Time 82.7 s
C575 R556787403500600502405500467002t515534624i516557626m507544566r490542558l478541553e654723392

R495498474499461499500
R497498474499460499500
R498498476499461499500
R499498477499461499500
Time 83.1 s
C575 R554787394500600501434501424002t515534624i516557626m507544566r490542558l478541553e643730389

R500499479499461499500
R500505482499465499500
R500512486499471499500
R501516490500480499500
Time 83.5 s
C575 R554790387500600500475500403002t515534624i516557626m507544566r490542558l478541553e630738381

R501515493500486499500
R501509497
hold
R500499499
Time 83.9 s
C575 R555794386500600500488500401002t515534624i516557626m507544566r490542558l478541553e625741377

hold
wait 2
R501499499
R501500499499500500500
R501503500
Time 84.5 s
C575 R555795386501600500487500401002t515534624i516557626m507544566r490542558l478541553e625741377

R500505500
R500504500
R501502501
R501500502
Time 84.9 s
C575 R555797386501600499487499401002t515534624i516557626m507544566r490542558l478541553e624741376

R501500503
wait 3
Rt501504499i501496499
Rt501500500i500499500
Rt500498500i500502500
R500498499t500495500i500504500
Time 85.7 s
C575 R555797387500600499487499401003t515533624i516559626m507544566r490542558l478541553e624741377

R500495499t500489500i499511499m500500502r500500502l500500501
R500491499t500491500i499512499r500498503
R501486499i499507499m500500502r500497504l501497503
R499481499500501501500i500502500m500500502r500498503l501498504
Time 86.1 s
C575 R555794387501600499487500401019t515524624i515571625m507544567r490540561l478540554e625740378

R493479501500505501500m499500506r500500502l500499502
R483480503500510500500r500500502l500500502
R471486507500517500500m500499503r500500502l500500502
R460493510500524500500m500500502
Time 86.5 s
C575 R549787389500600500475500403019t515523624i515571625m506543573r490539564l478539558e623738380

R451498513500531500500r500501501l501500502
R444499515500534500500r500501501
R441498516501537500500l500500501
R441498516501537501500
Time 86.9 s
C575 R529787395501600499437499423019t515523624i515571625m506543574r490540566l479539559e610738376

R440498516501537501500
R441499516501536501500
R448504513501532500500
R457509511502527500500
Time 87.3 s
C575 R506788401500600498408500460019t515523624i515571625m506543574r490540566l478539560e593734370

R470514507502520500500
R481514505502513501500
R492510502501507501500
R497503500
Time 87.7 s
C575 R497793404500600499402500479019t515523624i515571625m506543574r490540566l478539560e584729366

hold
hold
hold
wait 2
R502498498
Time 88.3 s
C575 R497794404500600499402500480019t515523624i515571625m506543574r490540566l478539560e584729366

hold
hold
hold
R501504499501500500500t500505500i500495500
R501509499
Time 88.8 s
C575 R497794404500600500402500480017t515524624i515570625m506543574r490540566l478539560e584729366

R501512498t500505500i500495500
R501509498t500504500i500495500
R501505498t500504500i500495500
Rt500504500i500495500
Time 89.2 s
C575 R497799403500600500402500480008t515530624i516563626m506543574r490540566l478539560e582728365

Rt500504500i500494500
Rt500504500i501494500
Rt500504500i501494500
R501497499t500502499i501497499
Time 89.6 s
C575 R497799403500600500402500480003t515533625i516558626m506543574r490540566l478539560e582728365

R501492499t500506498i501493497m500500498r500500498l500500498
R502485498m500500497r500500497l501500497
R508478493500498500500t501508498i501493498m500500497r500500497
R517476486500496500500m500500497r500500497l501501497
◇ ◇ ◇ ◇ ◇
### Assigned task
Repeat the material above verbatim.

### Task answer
Time 82.7 s
C575 R556787403500600502405500467002t515534624i516557626m507544566r490542558l478541553e654723392

R495498474499461499500
R497498474499460499500
R498498476499461499500
R499498477499461499500
Time 83.1 s
C575 R554787394500600501434501424002t515534624i516557626m507544566r490542558l478541553e643730389

R500499479499461499500
R500505482499465499500
R500512486499471499500
R501516490500480499500
Time 83.5 s
C575 R554790387500600500475500403002t515534624i516557626m507544566r490542558l478541553e630738381

R501515493500486499500
R501509497
hold
R500499499
Time 83.9 s
C575 R555794386500600500488500401002t515534624i516557626m507544566r490542558l478541553e625741377

hold
wait 2
R501499499
R501500499499500500500
R501503500
Time 84.5 s
C575 R555795386501600500487500401002t515534624i516557626m507544566r490542558l478541553e625741377

R500505500
R500504500
R501502501
R501500502
Time 84.9 s
C575 R555797386501600499487499401002t515534624i516557626m507544566r490542558l478541553e624741376

R501500503
wait 3
Rt501504499i501496499
Rt501500500i500499500
Rt500498500i500502500
R500498499t500495500i500504500
Time 85.7 s
C575 R555797387500600499487499401003t515533624i516559626m507544566r490542558l478541553e624741377

R500495499t500489500i499511499m500500502r500500502l500500501
R500491499t500491500i499512499r500498503
R501486499i499507499m500500502r500497504l501497503
R499481499500501501500i500502500m500500502r500498503l501498504
Time 86.1 s
C575 R555794387501600499487500401019t515524624i515571625m507544567r490540561l478540554e625740378

R493479501500505501500m499500506r500500502l500499502
R483480503500510500500r500500502l500500502
R471486507500517500500m500499503r500500502l500500502
R460493510500524500500m500500502
Time 86.5 s
C575 R549787389500600500475500403019t515523624i515571625m506543573r490539564l478539558e623738380

R451498513500531500500r500501501l501500502
R444499515500534500500r500501501
R441498516501537500500l500500501
R441498516501537501500
Time 86.9 s
C575 R529787395501600499437499423019t515523624i515571625m506543574r490540566l479539559e610738376

R440498516501537501500
R441499516501536501500
R448504513501532500500
R457509511502527500500
Time 87.3 s
C575 R506788401500600498408500460019t515523624i515571625m506543574r490540566l478539560e593734370

R470514507502520500500
R481514505502513501500
R492510502501507501500
R497503500
Time 87.7 s
C575 R497793404500600499402500479019t515523624i515571625m506543574r490540566l478539560e584729366

hold
hold
hold
wait 2
R502498498
Time 88.3 s
C575 R497794404500600499402500480019t515523624i515571625m506543574r490540566l478539560e584729366

hold
hold
hold
R501504499501500500500t500505500i500495500
R501509499
Time 88.8 s
C575 R497794404500600500402500480017t515524624i515570625m506543574r490540566l478539560e584729366

R501512498t500505500i500495500
R501509498t500504500i500495500
R501505498t500504500i500495500
Rt500504500i500495500
Time 89.2 s
C575 R497799403500600500402500480008t515530624i516563626m506543574r490540566l478539560e582728365

Rt500504500i500494500
Rt500504500i501494500
Rt500504500i501494500
R501497499t500502499i501497499
Time 89.6 s
C575 R497799403500600500402500480003t515533625i516558626m506543574r490540566l478539560e582728365

R501492499t500506498i501493497m500500498r500500498l500500498
R502485498m500500497r500500497l501500497
R508478493500498500500t501508498i501493498m500500497r500500497
R517476486500496500500m500500497r500500497l501501497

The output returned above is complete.